Says D. Rajasekhar, a professor at Bangalore-based Institute for Social and Economic Change, “While there are many educational institutes that have mushroomed as businesses, groups like Manipal have maintained high quality by reinvesting funds into their business.”

Medical college storm

Despite figuring among India’s top 10 medical colleges for many years, the Medical Council of India (MCI) has locked horns with Kasturba Medical College. MCI has recommended to the Union health ministry that the college be derecognized.

“We have raised issues with their teaching faculty, number of teaching beds and hospital infrastructure,” said a senior MCI official, who did not wish to be named as he is not authorized to speak to the media.

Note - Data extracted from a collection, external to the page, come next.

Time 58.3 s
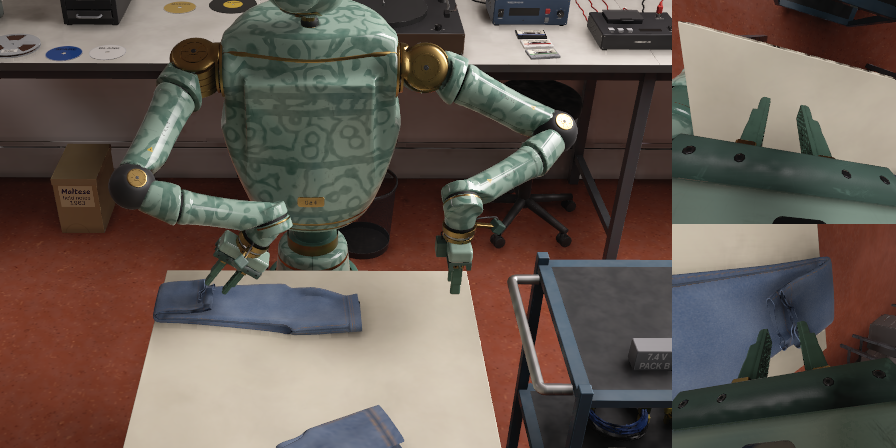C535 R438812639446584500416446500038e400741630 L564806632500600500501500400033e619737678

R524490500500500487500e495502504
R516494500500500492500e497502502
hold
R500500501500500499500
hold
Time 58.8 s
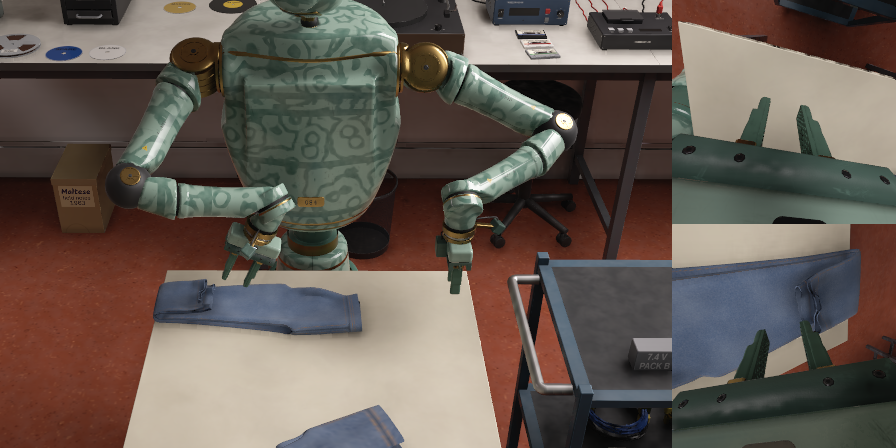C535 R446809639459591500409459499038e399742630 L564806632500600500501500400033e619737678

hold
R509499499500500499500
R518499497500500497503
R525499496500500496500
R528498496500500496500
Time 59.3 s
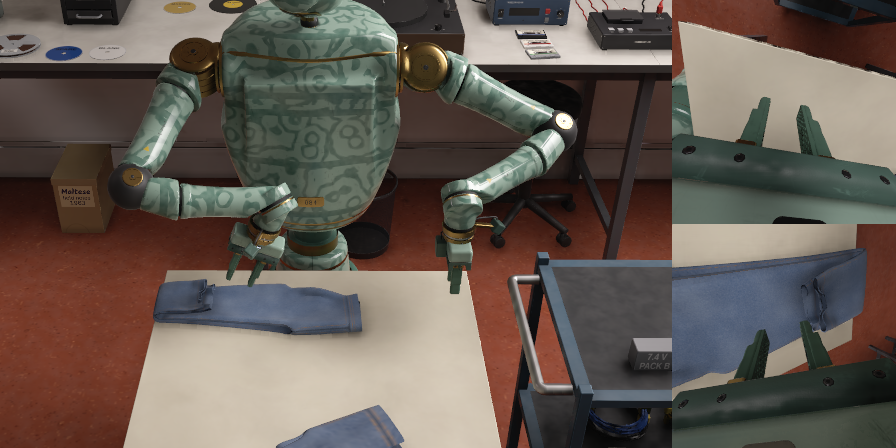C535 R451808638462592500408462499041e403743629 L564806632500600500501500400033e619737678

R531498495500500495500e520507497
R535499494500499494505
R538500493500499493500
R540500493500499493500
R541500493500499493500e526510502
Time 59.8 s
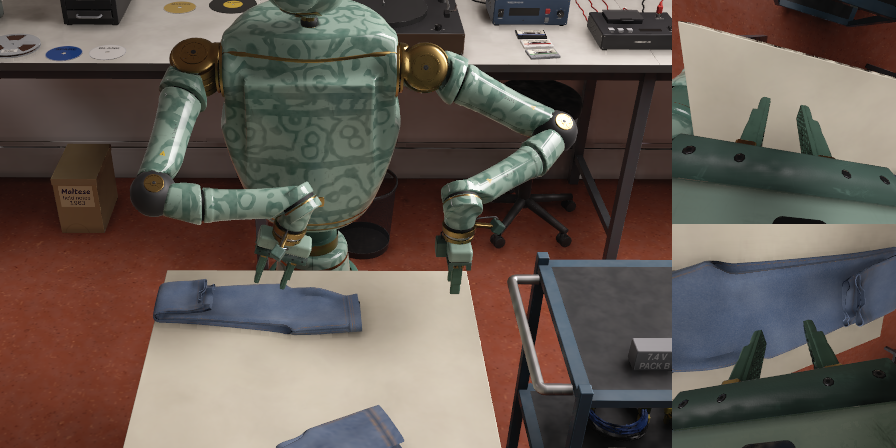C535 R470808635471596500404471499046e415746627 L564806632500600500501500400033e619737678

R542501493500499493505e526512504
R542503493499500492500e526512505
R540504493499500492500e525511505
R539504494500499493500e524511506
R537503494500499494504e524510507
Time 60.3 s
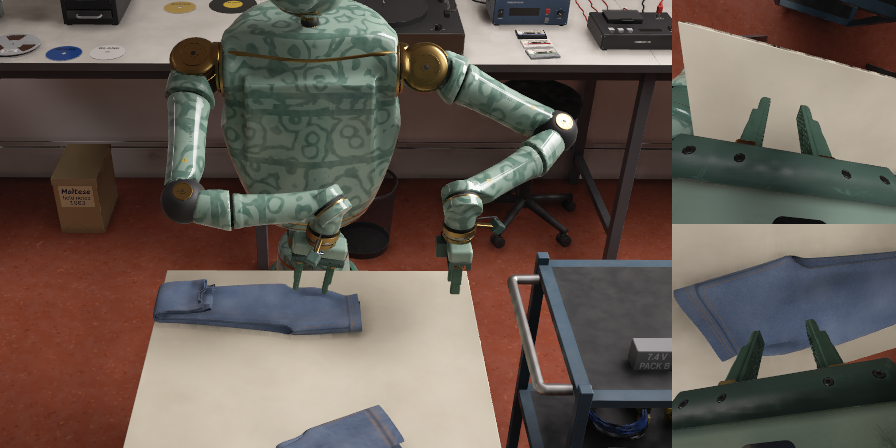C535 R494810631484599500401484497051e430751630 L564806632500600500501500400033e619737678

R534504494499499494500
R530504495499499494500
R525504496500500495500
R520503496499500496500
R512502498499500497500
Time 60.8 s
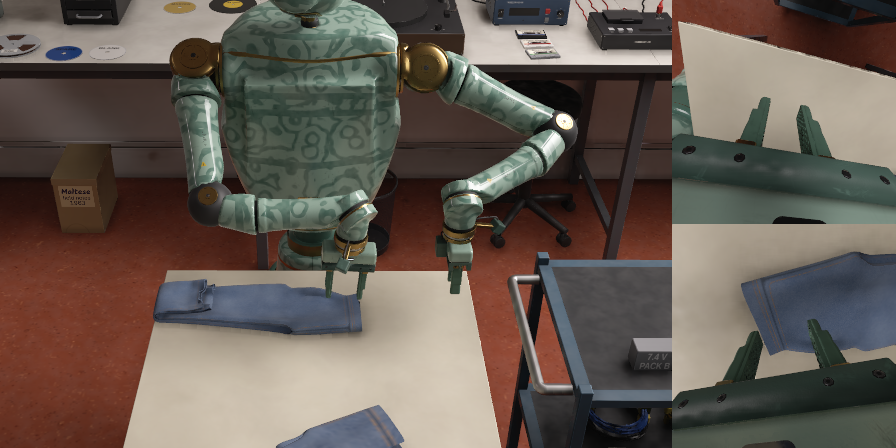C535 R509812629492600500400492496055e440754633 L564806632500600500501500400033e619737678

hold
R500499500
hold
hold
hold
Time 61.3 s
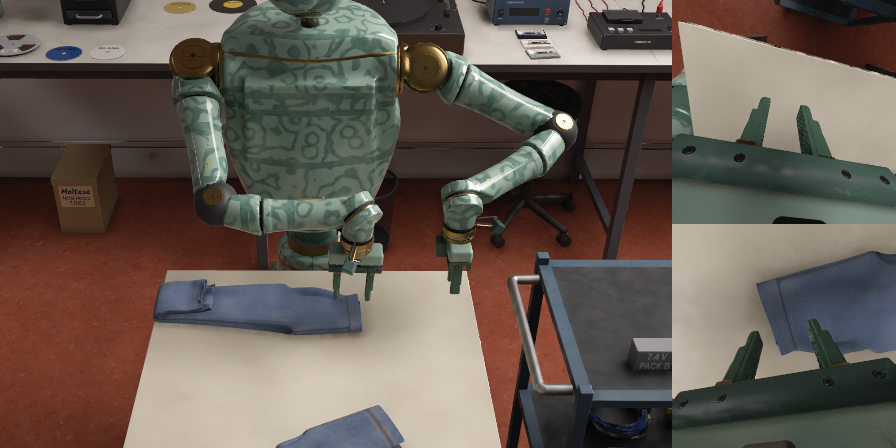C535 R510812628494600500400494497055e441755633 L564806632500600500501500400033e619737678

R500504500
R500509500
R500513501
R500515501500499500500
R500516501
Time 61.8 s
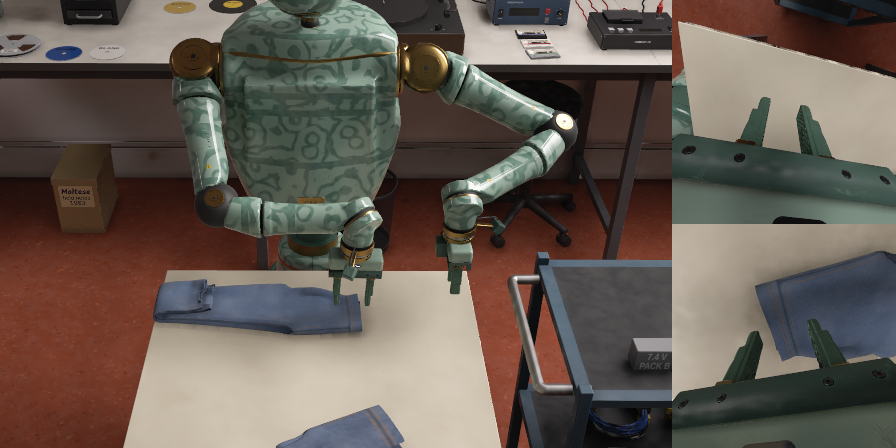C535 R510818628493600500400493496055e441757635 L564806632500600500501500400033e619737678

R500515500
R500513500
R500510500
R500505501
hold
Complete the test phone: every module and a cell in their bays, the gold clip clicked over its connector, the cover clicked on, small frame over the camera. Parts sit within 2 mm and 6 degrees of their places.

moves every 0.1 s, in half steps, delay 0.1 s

Earlier, the MCI had an issue with the large NRI quota that Kasturba Medical College had; many were students who did not get into medical college in their own countries. “Now we are compliant and limit our NRI cum foreign students quota at 15% of a class,” said Sudarshan.

The group, through its corporate structure, has also made some strategic investments in education start-ups: $2.5 million (Rs10.8 crore) in education portal TutorVista.com, a 70% stake in skills assessment firm MeritTrac, and 50% in online varsity U21 Global.

“We made the Tutor-Vista.com investment purely for investment purpose. In both the other cases we are working out synergies with them,” says Ranjan Pai. But what of the original vision—to use education to uplift the poor? Every year, the group spends Rs5 crore on scholarships, for the top 5% in every class.

But Ranjan Pai says he has plans to up this to 30-40%—if only to honour his grandfather’s wish.